She worked for decades to make sure her voice and ideas were valued as much as those of non-Latinos in the newsroom. Then she founded her own media company to make sure. Now she has written a memoir, Once I Was You, about all of it. Maria, a veteran journalist used to asking the tough questions, opens up to Alicia about her groundbreaking career, the strain it put on her marriage and family, and the friends and mentors who carried her through.
Follow Maria on Twitter @Maria_Hinojosa. If you loved this episode, listen to Univision’s Ilia Calderón Is Grounded by the People She Covers and MSNBC’s Mariana Atencio Reveals How to Be ‘Perfectly You.' Show your love and become a Latina to Latina Patreon supporter!
Alicia Menendez:
Whether you grew up listening to Maria Hinojosa on NPR, or watching her on CNN or PBS, the chances are that you knew her, because, well, there weren’t a lot of people doing what she was doing, telling stories about our communities. Maria spent her life telling the stories of others and now she’s telling her own in a new book, Once I Was You: A Memoir of Love and Hate in a Torn America.
Maria, I loved the book. Congratulations.
Maria Hinojosa: Thank you, Alicia!
Menendez: It was so good. I told you. I was texting with you. I devoured it. And I want to jump in in the middle. You tell a story about writing a television script for Walter Cronkite. What was the assignment?
Hinojosa: It’s a juicy story.
Menendez: It’s a good story.
Hinojosa: So, I love it, because nobody’s asked me about this one yet. Short story is that I am the first Latina hired at NPR, and then very quickly I’m like, “Uh, this feels really weird.” And I go and work for Latino Public Radio in Spanish in San Diego, and I experience deep machismo there, and so I end up working kind of miraculously back in New York at CBS News in the radio department. And I was doing fill-in work over the summer, and then I was asked to stay on through the end of December to produce a segment from Walter Cronkite. They asked me to write his end of the year commentary. And so, I was terribly nervous. As a Latina in journalism, in the mainstream, and being the first, I was terrified most of the time.
I write this piece and I go in and I show it to my boss, Norman. And Norman liked me. Norman hired me. But he saw this piece and he said, “Walter Cronkite is not gonna read this.” And I was like, “Why not?” He was like, “Because it sounds like you wrote it.” And I can’t remember if he said, “And you’re a little bit of an angry Latina.” I don’t think we talked in that way, but it was almost like because he didn’t have to say it. He was like, “Because it sounds like you wrote it.” And I said, “Well, let’s take it down to the fishbowl and have one of the evening news writers read it and see what they think.” Something just said, “Stand up for yourself. You worked really hard. You actually worked on this. You talked to other journalists. This shit is good.
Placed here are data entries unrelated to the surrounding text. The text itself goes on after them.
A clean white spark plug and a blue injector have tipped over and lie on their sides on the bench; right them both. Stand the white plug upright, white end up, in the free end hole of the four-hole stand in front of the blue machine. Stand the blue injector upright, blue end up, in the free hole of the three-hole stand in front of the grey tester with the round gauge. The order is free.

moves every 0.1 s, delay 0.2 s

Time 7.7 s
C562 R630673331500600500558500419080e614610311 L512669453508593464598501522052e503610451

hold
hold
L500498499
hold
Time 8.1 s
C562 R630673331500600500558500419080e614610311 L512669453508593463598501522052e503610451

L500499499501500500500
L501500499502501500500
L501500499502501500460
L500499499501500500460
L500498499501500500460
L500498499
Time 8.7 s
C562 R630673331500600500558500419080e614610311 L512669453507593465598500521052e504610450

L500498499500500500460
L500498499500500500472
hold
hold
And you’re angry in this piece because every American should be angry at what is happening in the United States of America in the year 1987.”
And so, I said, “Let’s go down to the fishbowl, the people who edit the evening news with Dan Rather.” We walk up to one of the writers who did not know me and he’s like, “Yeah, this is good. Yeah. He’ll read it. Yeah. Change this one word.” And my boss had to eat his words, eat crow as it were, and I was like, “Damn.” And so, the point of the story is that as journalists of color, as journalists of conscience, when we are the first or one of the few in many newsrooms, we have to battle for ourselves. The way we see the world as journalists is as valid as Walter Cronkite’s way of seeing the world, or Katie Couric, or Dan Rather. We’re journalists just like them.
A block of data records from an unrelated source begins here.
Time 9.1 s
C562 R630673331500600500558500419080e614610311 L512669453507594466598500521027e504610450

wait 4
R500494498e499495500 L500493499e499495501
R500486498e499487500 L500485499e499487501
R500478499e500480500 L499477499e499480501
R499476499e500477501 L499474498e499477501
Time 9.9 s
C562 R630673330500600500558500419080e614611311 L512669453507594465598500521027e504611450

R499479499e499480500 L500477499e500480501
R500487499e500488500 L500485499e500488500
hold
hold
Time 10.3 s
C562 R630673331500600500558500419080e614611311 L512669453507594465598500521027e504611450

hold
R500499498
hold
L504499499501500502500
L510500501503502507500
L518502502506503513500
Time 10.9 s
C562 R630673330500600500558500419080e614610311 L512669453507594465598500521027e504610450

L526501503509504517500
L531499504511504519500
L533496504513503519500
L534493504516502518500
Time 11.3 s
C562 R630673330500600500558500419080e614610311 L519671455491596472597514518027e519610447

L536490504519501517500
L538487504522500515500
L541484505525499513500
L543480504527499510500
Menendez: There are so many pivot points on your journey. From intern to staff, producer to on air, from Spanish to English. Is there one moment that stands out to you as the moment where your career took a turn and where you really started to set out on your journey as a journalist?
Hinojosa: Well, look. To decide basically that you’re going to walk away from a steady gig because you want to become a correspondent, you want to try to become on air, that was a pretty risky move and I feel like I did that in one of those moments where I was like, “You just have to do this. Like there are no Latinas. There are no Latina voices out there. And you have done radio. You have a voice. You know how to use it.” No, no, so that was a turning point.
I think when CNN recruited me that was another moment. It was very scary, because I had never done television, much less live television. But to answer your question, I feel like it really came to fruition once I moved into doing NOW on PBS, which was long-form investigative. It was close to 60 Minutes in terms of its style and production and deep investigative. And that led me to then doing documentaries, and led to the Frontline, which happened at the same time that I created my own company, Futuro Media. And I just want to shout out the book, News For All the People, which was written by Juan Gonzalez and Joe Torres. Once I read that book, I was like, “Oh, okay. All of this suffering, of being a journalist, a Latina, woman of color, immigrant, all of this is… There is a reason why, and it is because you have a responsibility to be part of this long arc of responsible journalism in the United States.”
Menendez: You write, “I had heard rumblings at NPR. Some folks said I got too close to stories. “I know all about you and your agenda,” one of my editors, a nice, middle-aged white guy said to me. “Agenda,” I said. “What are you talking about?” “Oh, Maria. Come on. You and your Latino agenda.”” How did you respond in that moment?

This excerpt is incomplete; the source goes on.